Life is definitely good in the land of iPad. In 2016, sales of Apple’s tablet should top more than a hundred million units annually and half a billion units cumulatively. It’s projected to grab the biggest chunk of an estimated 60 million slates in this year, another indication that 2011 and 2012 will be the years of iPad. This notion is shared by analyst Jennifer Colegrove who says tablet PCs are “the fastest growing application for touch screens.”
A simple armchair analysis suggests cumulative iPad shipments nearing a whooping half a billion units by the end of 2016. Yes, five years is too long a time for crystal ball peering, but even the most outspoken naysayers coming out of the woodwork should acknowledge the iPad’s enormous potential for Apple’s fortunes.
Take a look, if you will, at the below chart of touch screen forecasts for tablet PCs distilled from DisplaySearch surveys of more than 190 suppliers of touch screen modules, controller ICs, ITO film, and other components. Assuming total shipments of 500 million iPads at an average selling price of $645 per unit yields cumulative iPad revenue of $322.5 billion by the end of 2016.

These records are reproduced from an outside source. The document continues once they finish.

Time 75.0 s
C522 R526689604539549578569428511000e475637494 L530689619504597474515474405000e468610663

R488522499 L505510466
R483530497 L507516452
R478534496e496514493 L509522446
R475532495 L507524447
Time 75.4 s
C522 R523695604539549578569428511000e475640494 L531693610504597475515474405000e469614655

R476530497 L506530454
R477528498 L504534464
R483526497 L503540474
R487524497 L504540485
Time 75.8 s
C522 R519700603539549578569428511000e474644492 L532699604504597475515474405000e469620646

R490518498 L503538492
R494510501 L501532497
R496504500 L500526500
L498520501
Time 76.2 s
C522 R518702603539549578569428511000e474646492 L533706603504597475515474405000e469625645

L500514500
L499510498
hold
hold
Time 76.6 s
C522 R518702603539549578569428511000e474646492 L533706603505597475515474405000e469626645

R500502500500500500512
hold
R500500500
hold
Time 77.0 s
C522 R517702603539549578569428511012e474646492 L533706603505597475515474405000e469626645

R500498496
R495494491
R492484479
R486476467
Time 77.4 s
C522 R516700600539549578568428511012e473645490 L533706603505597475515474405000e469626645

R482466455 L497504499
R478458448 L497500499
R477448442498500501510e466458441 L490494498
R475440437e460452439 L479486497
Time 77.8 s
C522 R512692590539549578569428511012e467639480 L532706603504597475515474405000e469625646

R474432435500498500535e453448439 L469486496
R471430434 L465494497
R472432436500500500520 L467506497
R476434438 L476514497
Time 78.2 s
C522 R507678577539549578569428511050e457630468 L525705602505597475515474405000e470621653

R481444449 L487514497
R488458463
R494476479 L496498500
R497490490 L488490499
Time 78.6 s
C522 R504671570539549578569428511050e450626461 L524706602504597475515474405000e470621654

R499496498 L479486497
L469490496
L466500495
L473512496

Android competition, pricing pressures and changes in the iPad product mix will probably lower that estimate. But no matter how you look at it, the gizmo is a game-changer from the financial point of view – even if cumulative revenues reach “only” $100 billion by the end of 2016.
You could be forgiven for thinking I’m daydreaming, but then again Apple sold 15 million iPads in just nine months. The device and related products and services accounted for 17 percent of the $26.74 billion of revenues Apple posted in its most recent quarter.
Presuming Android slates catch up beyond 2012 and assuming Apple won’t drop the ball in the meantime, the iPad could become Apple’s number one product by revenue this time next year. It’s well poised to boost the stock above the $1,000 a share mark. Not bad for a niche product.
According to Businesweek, the average twelve-month price target for AAPL stands at $434.56, or 30 percent higher than today’s $329.27 asking price in afternoon Nasdaq trading.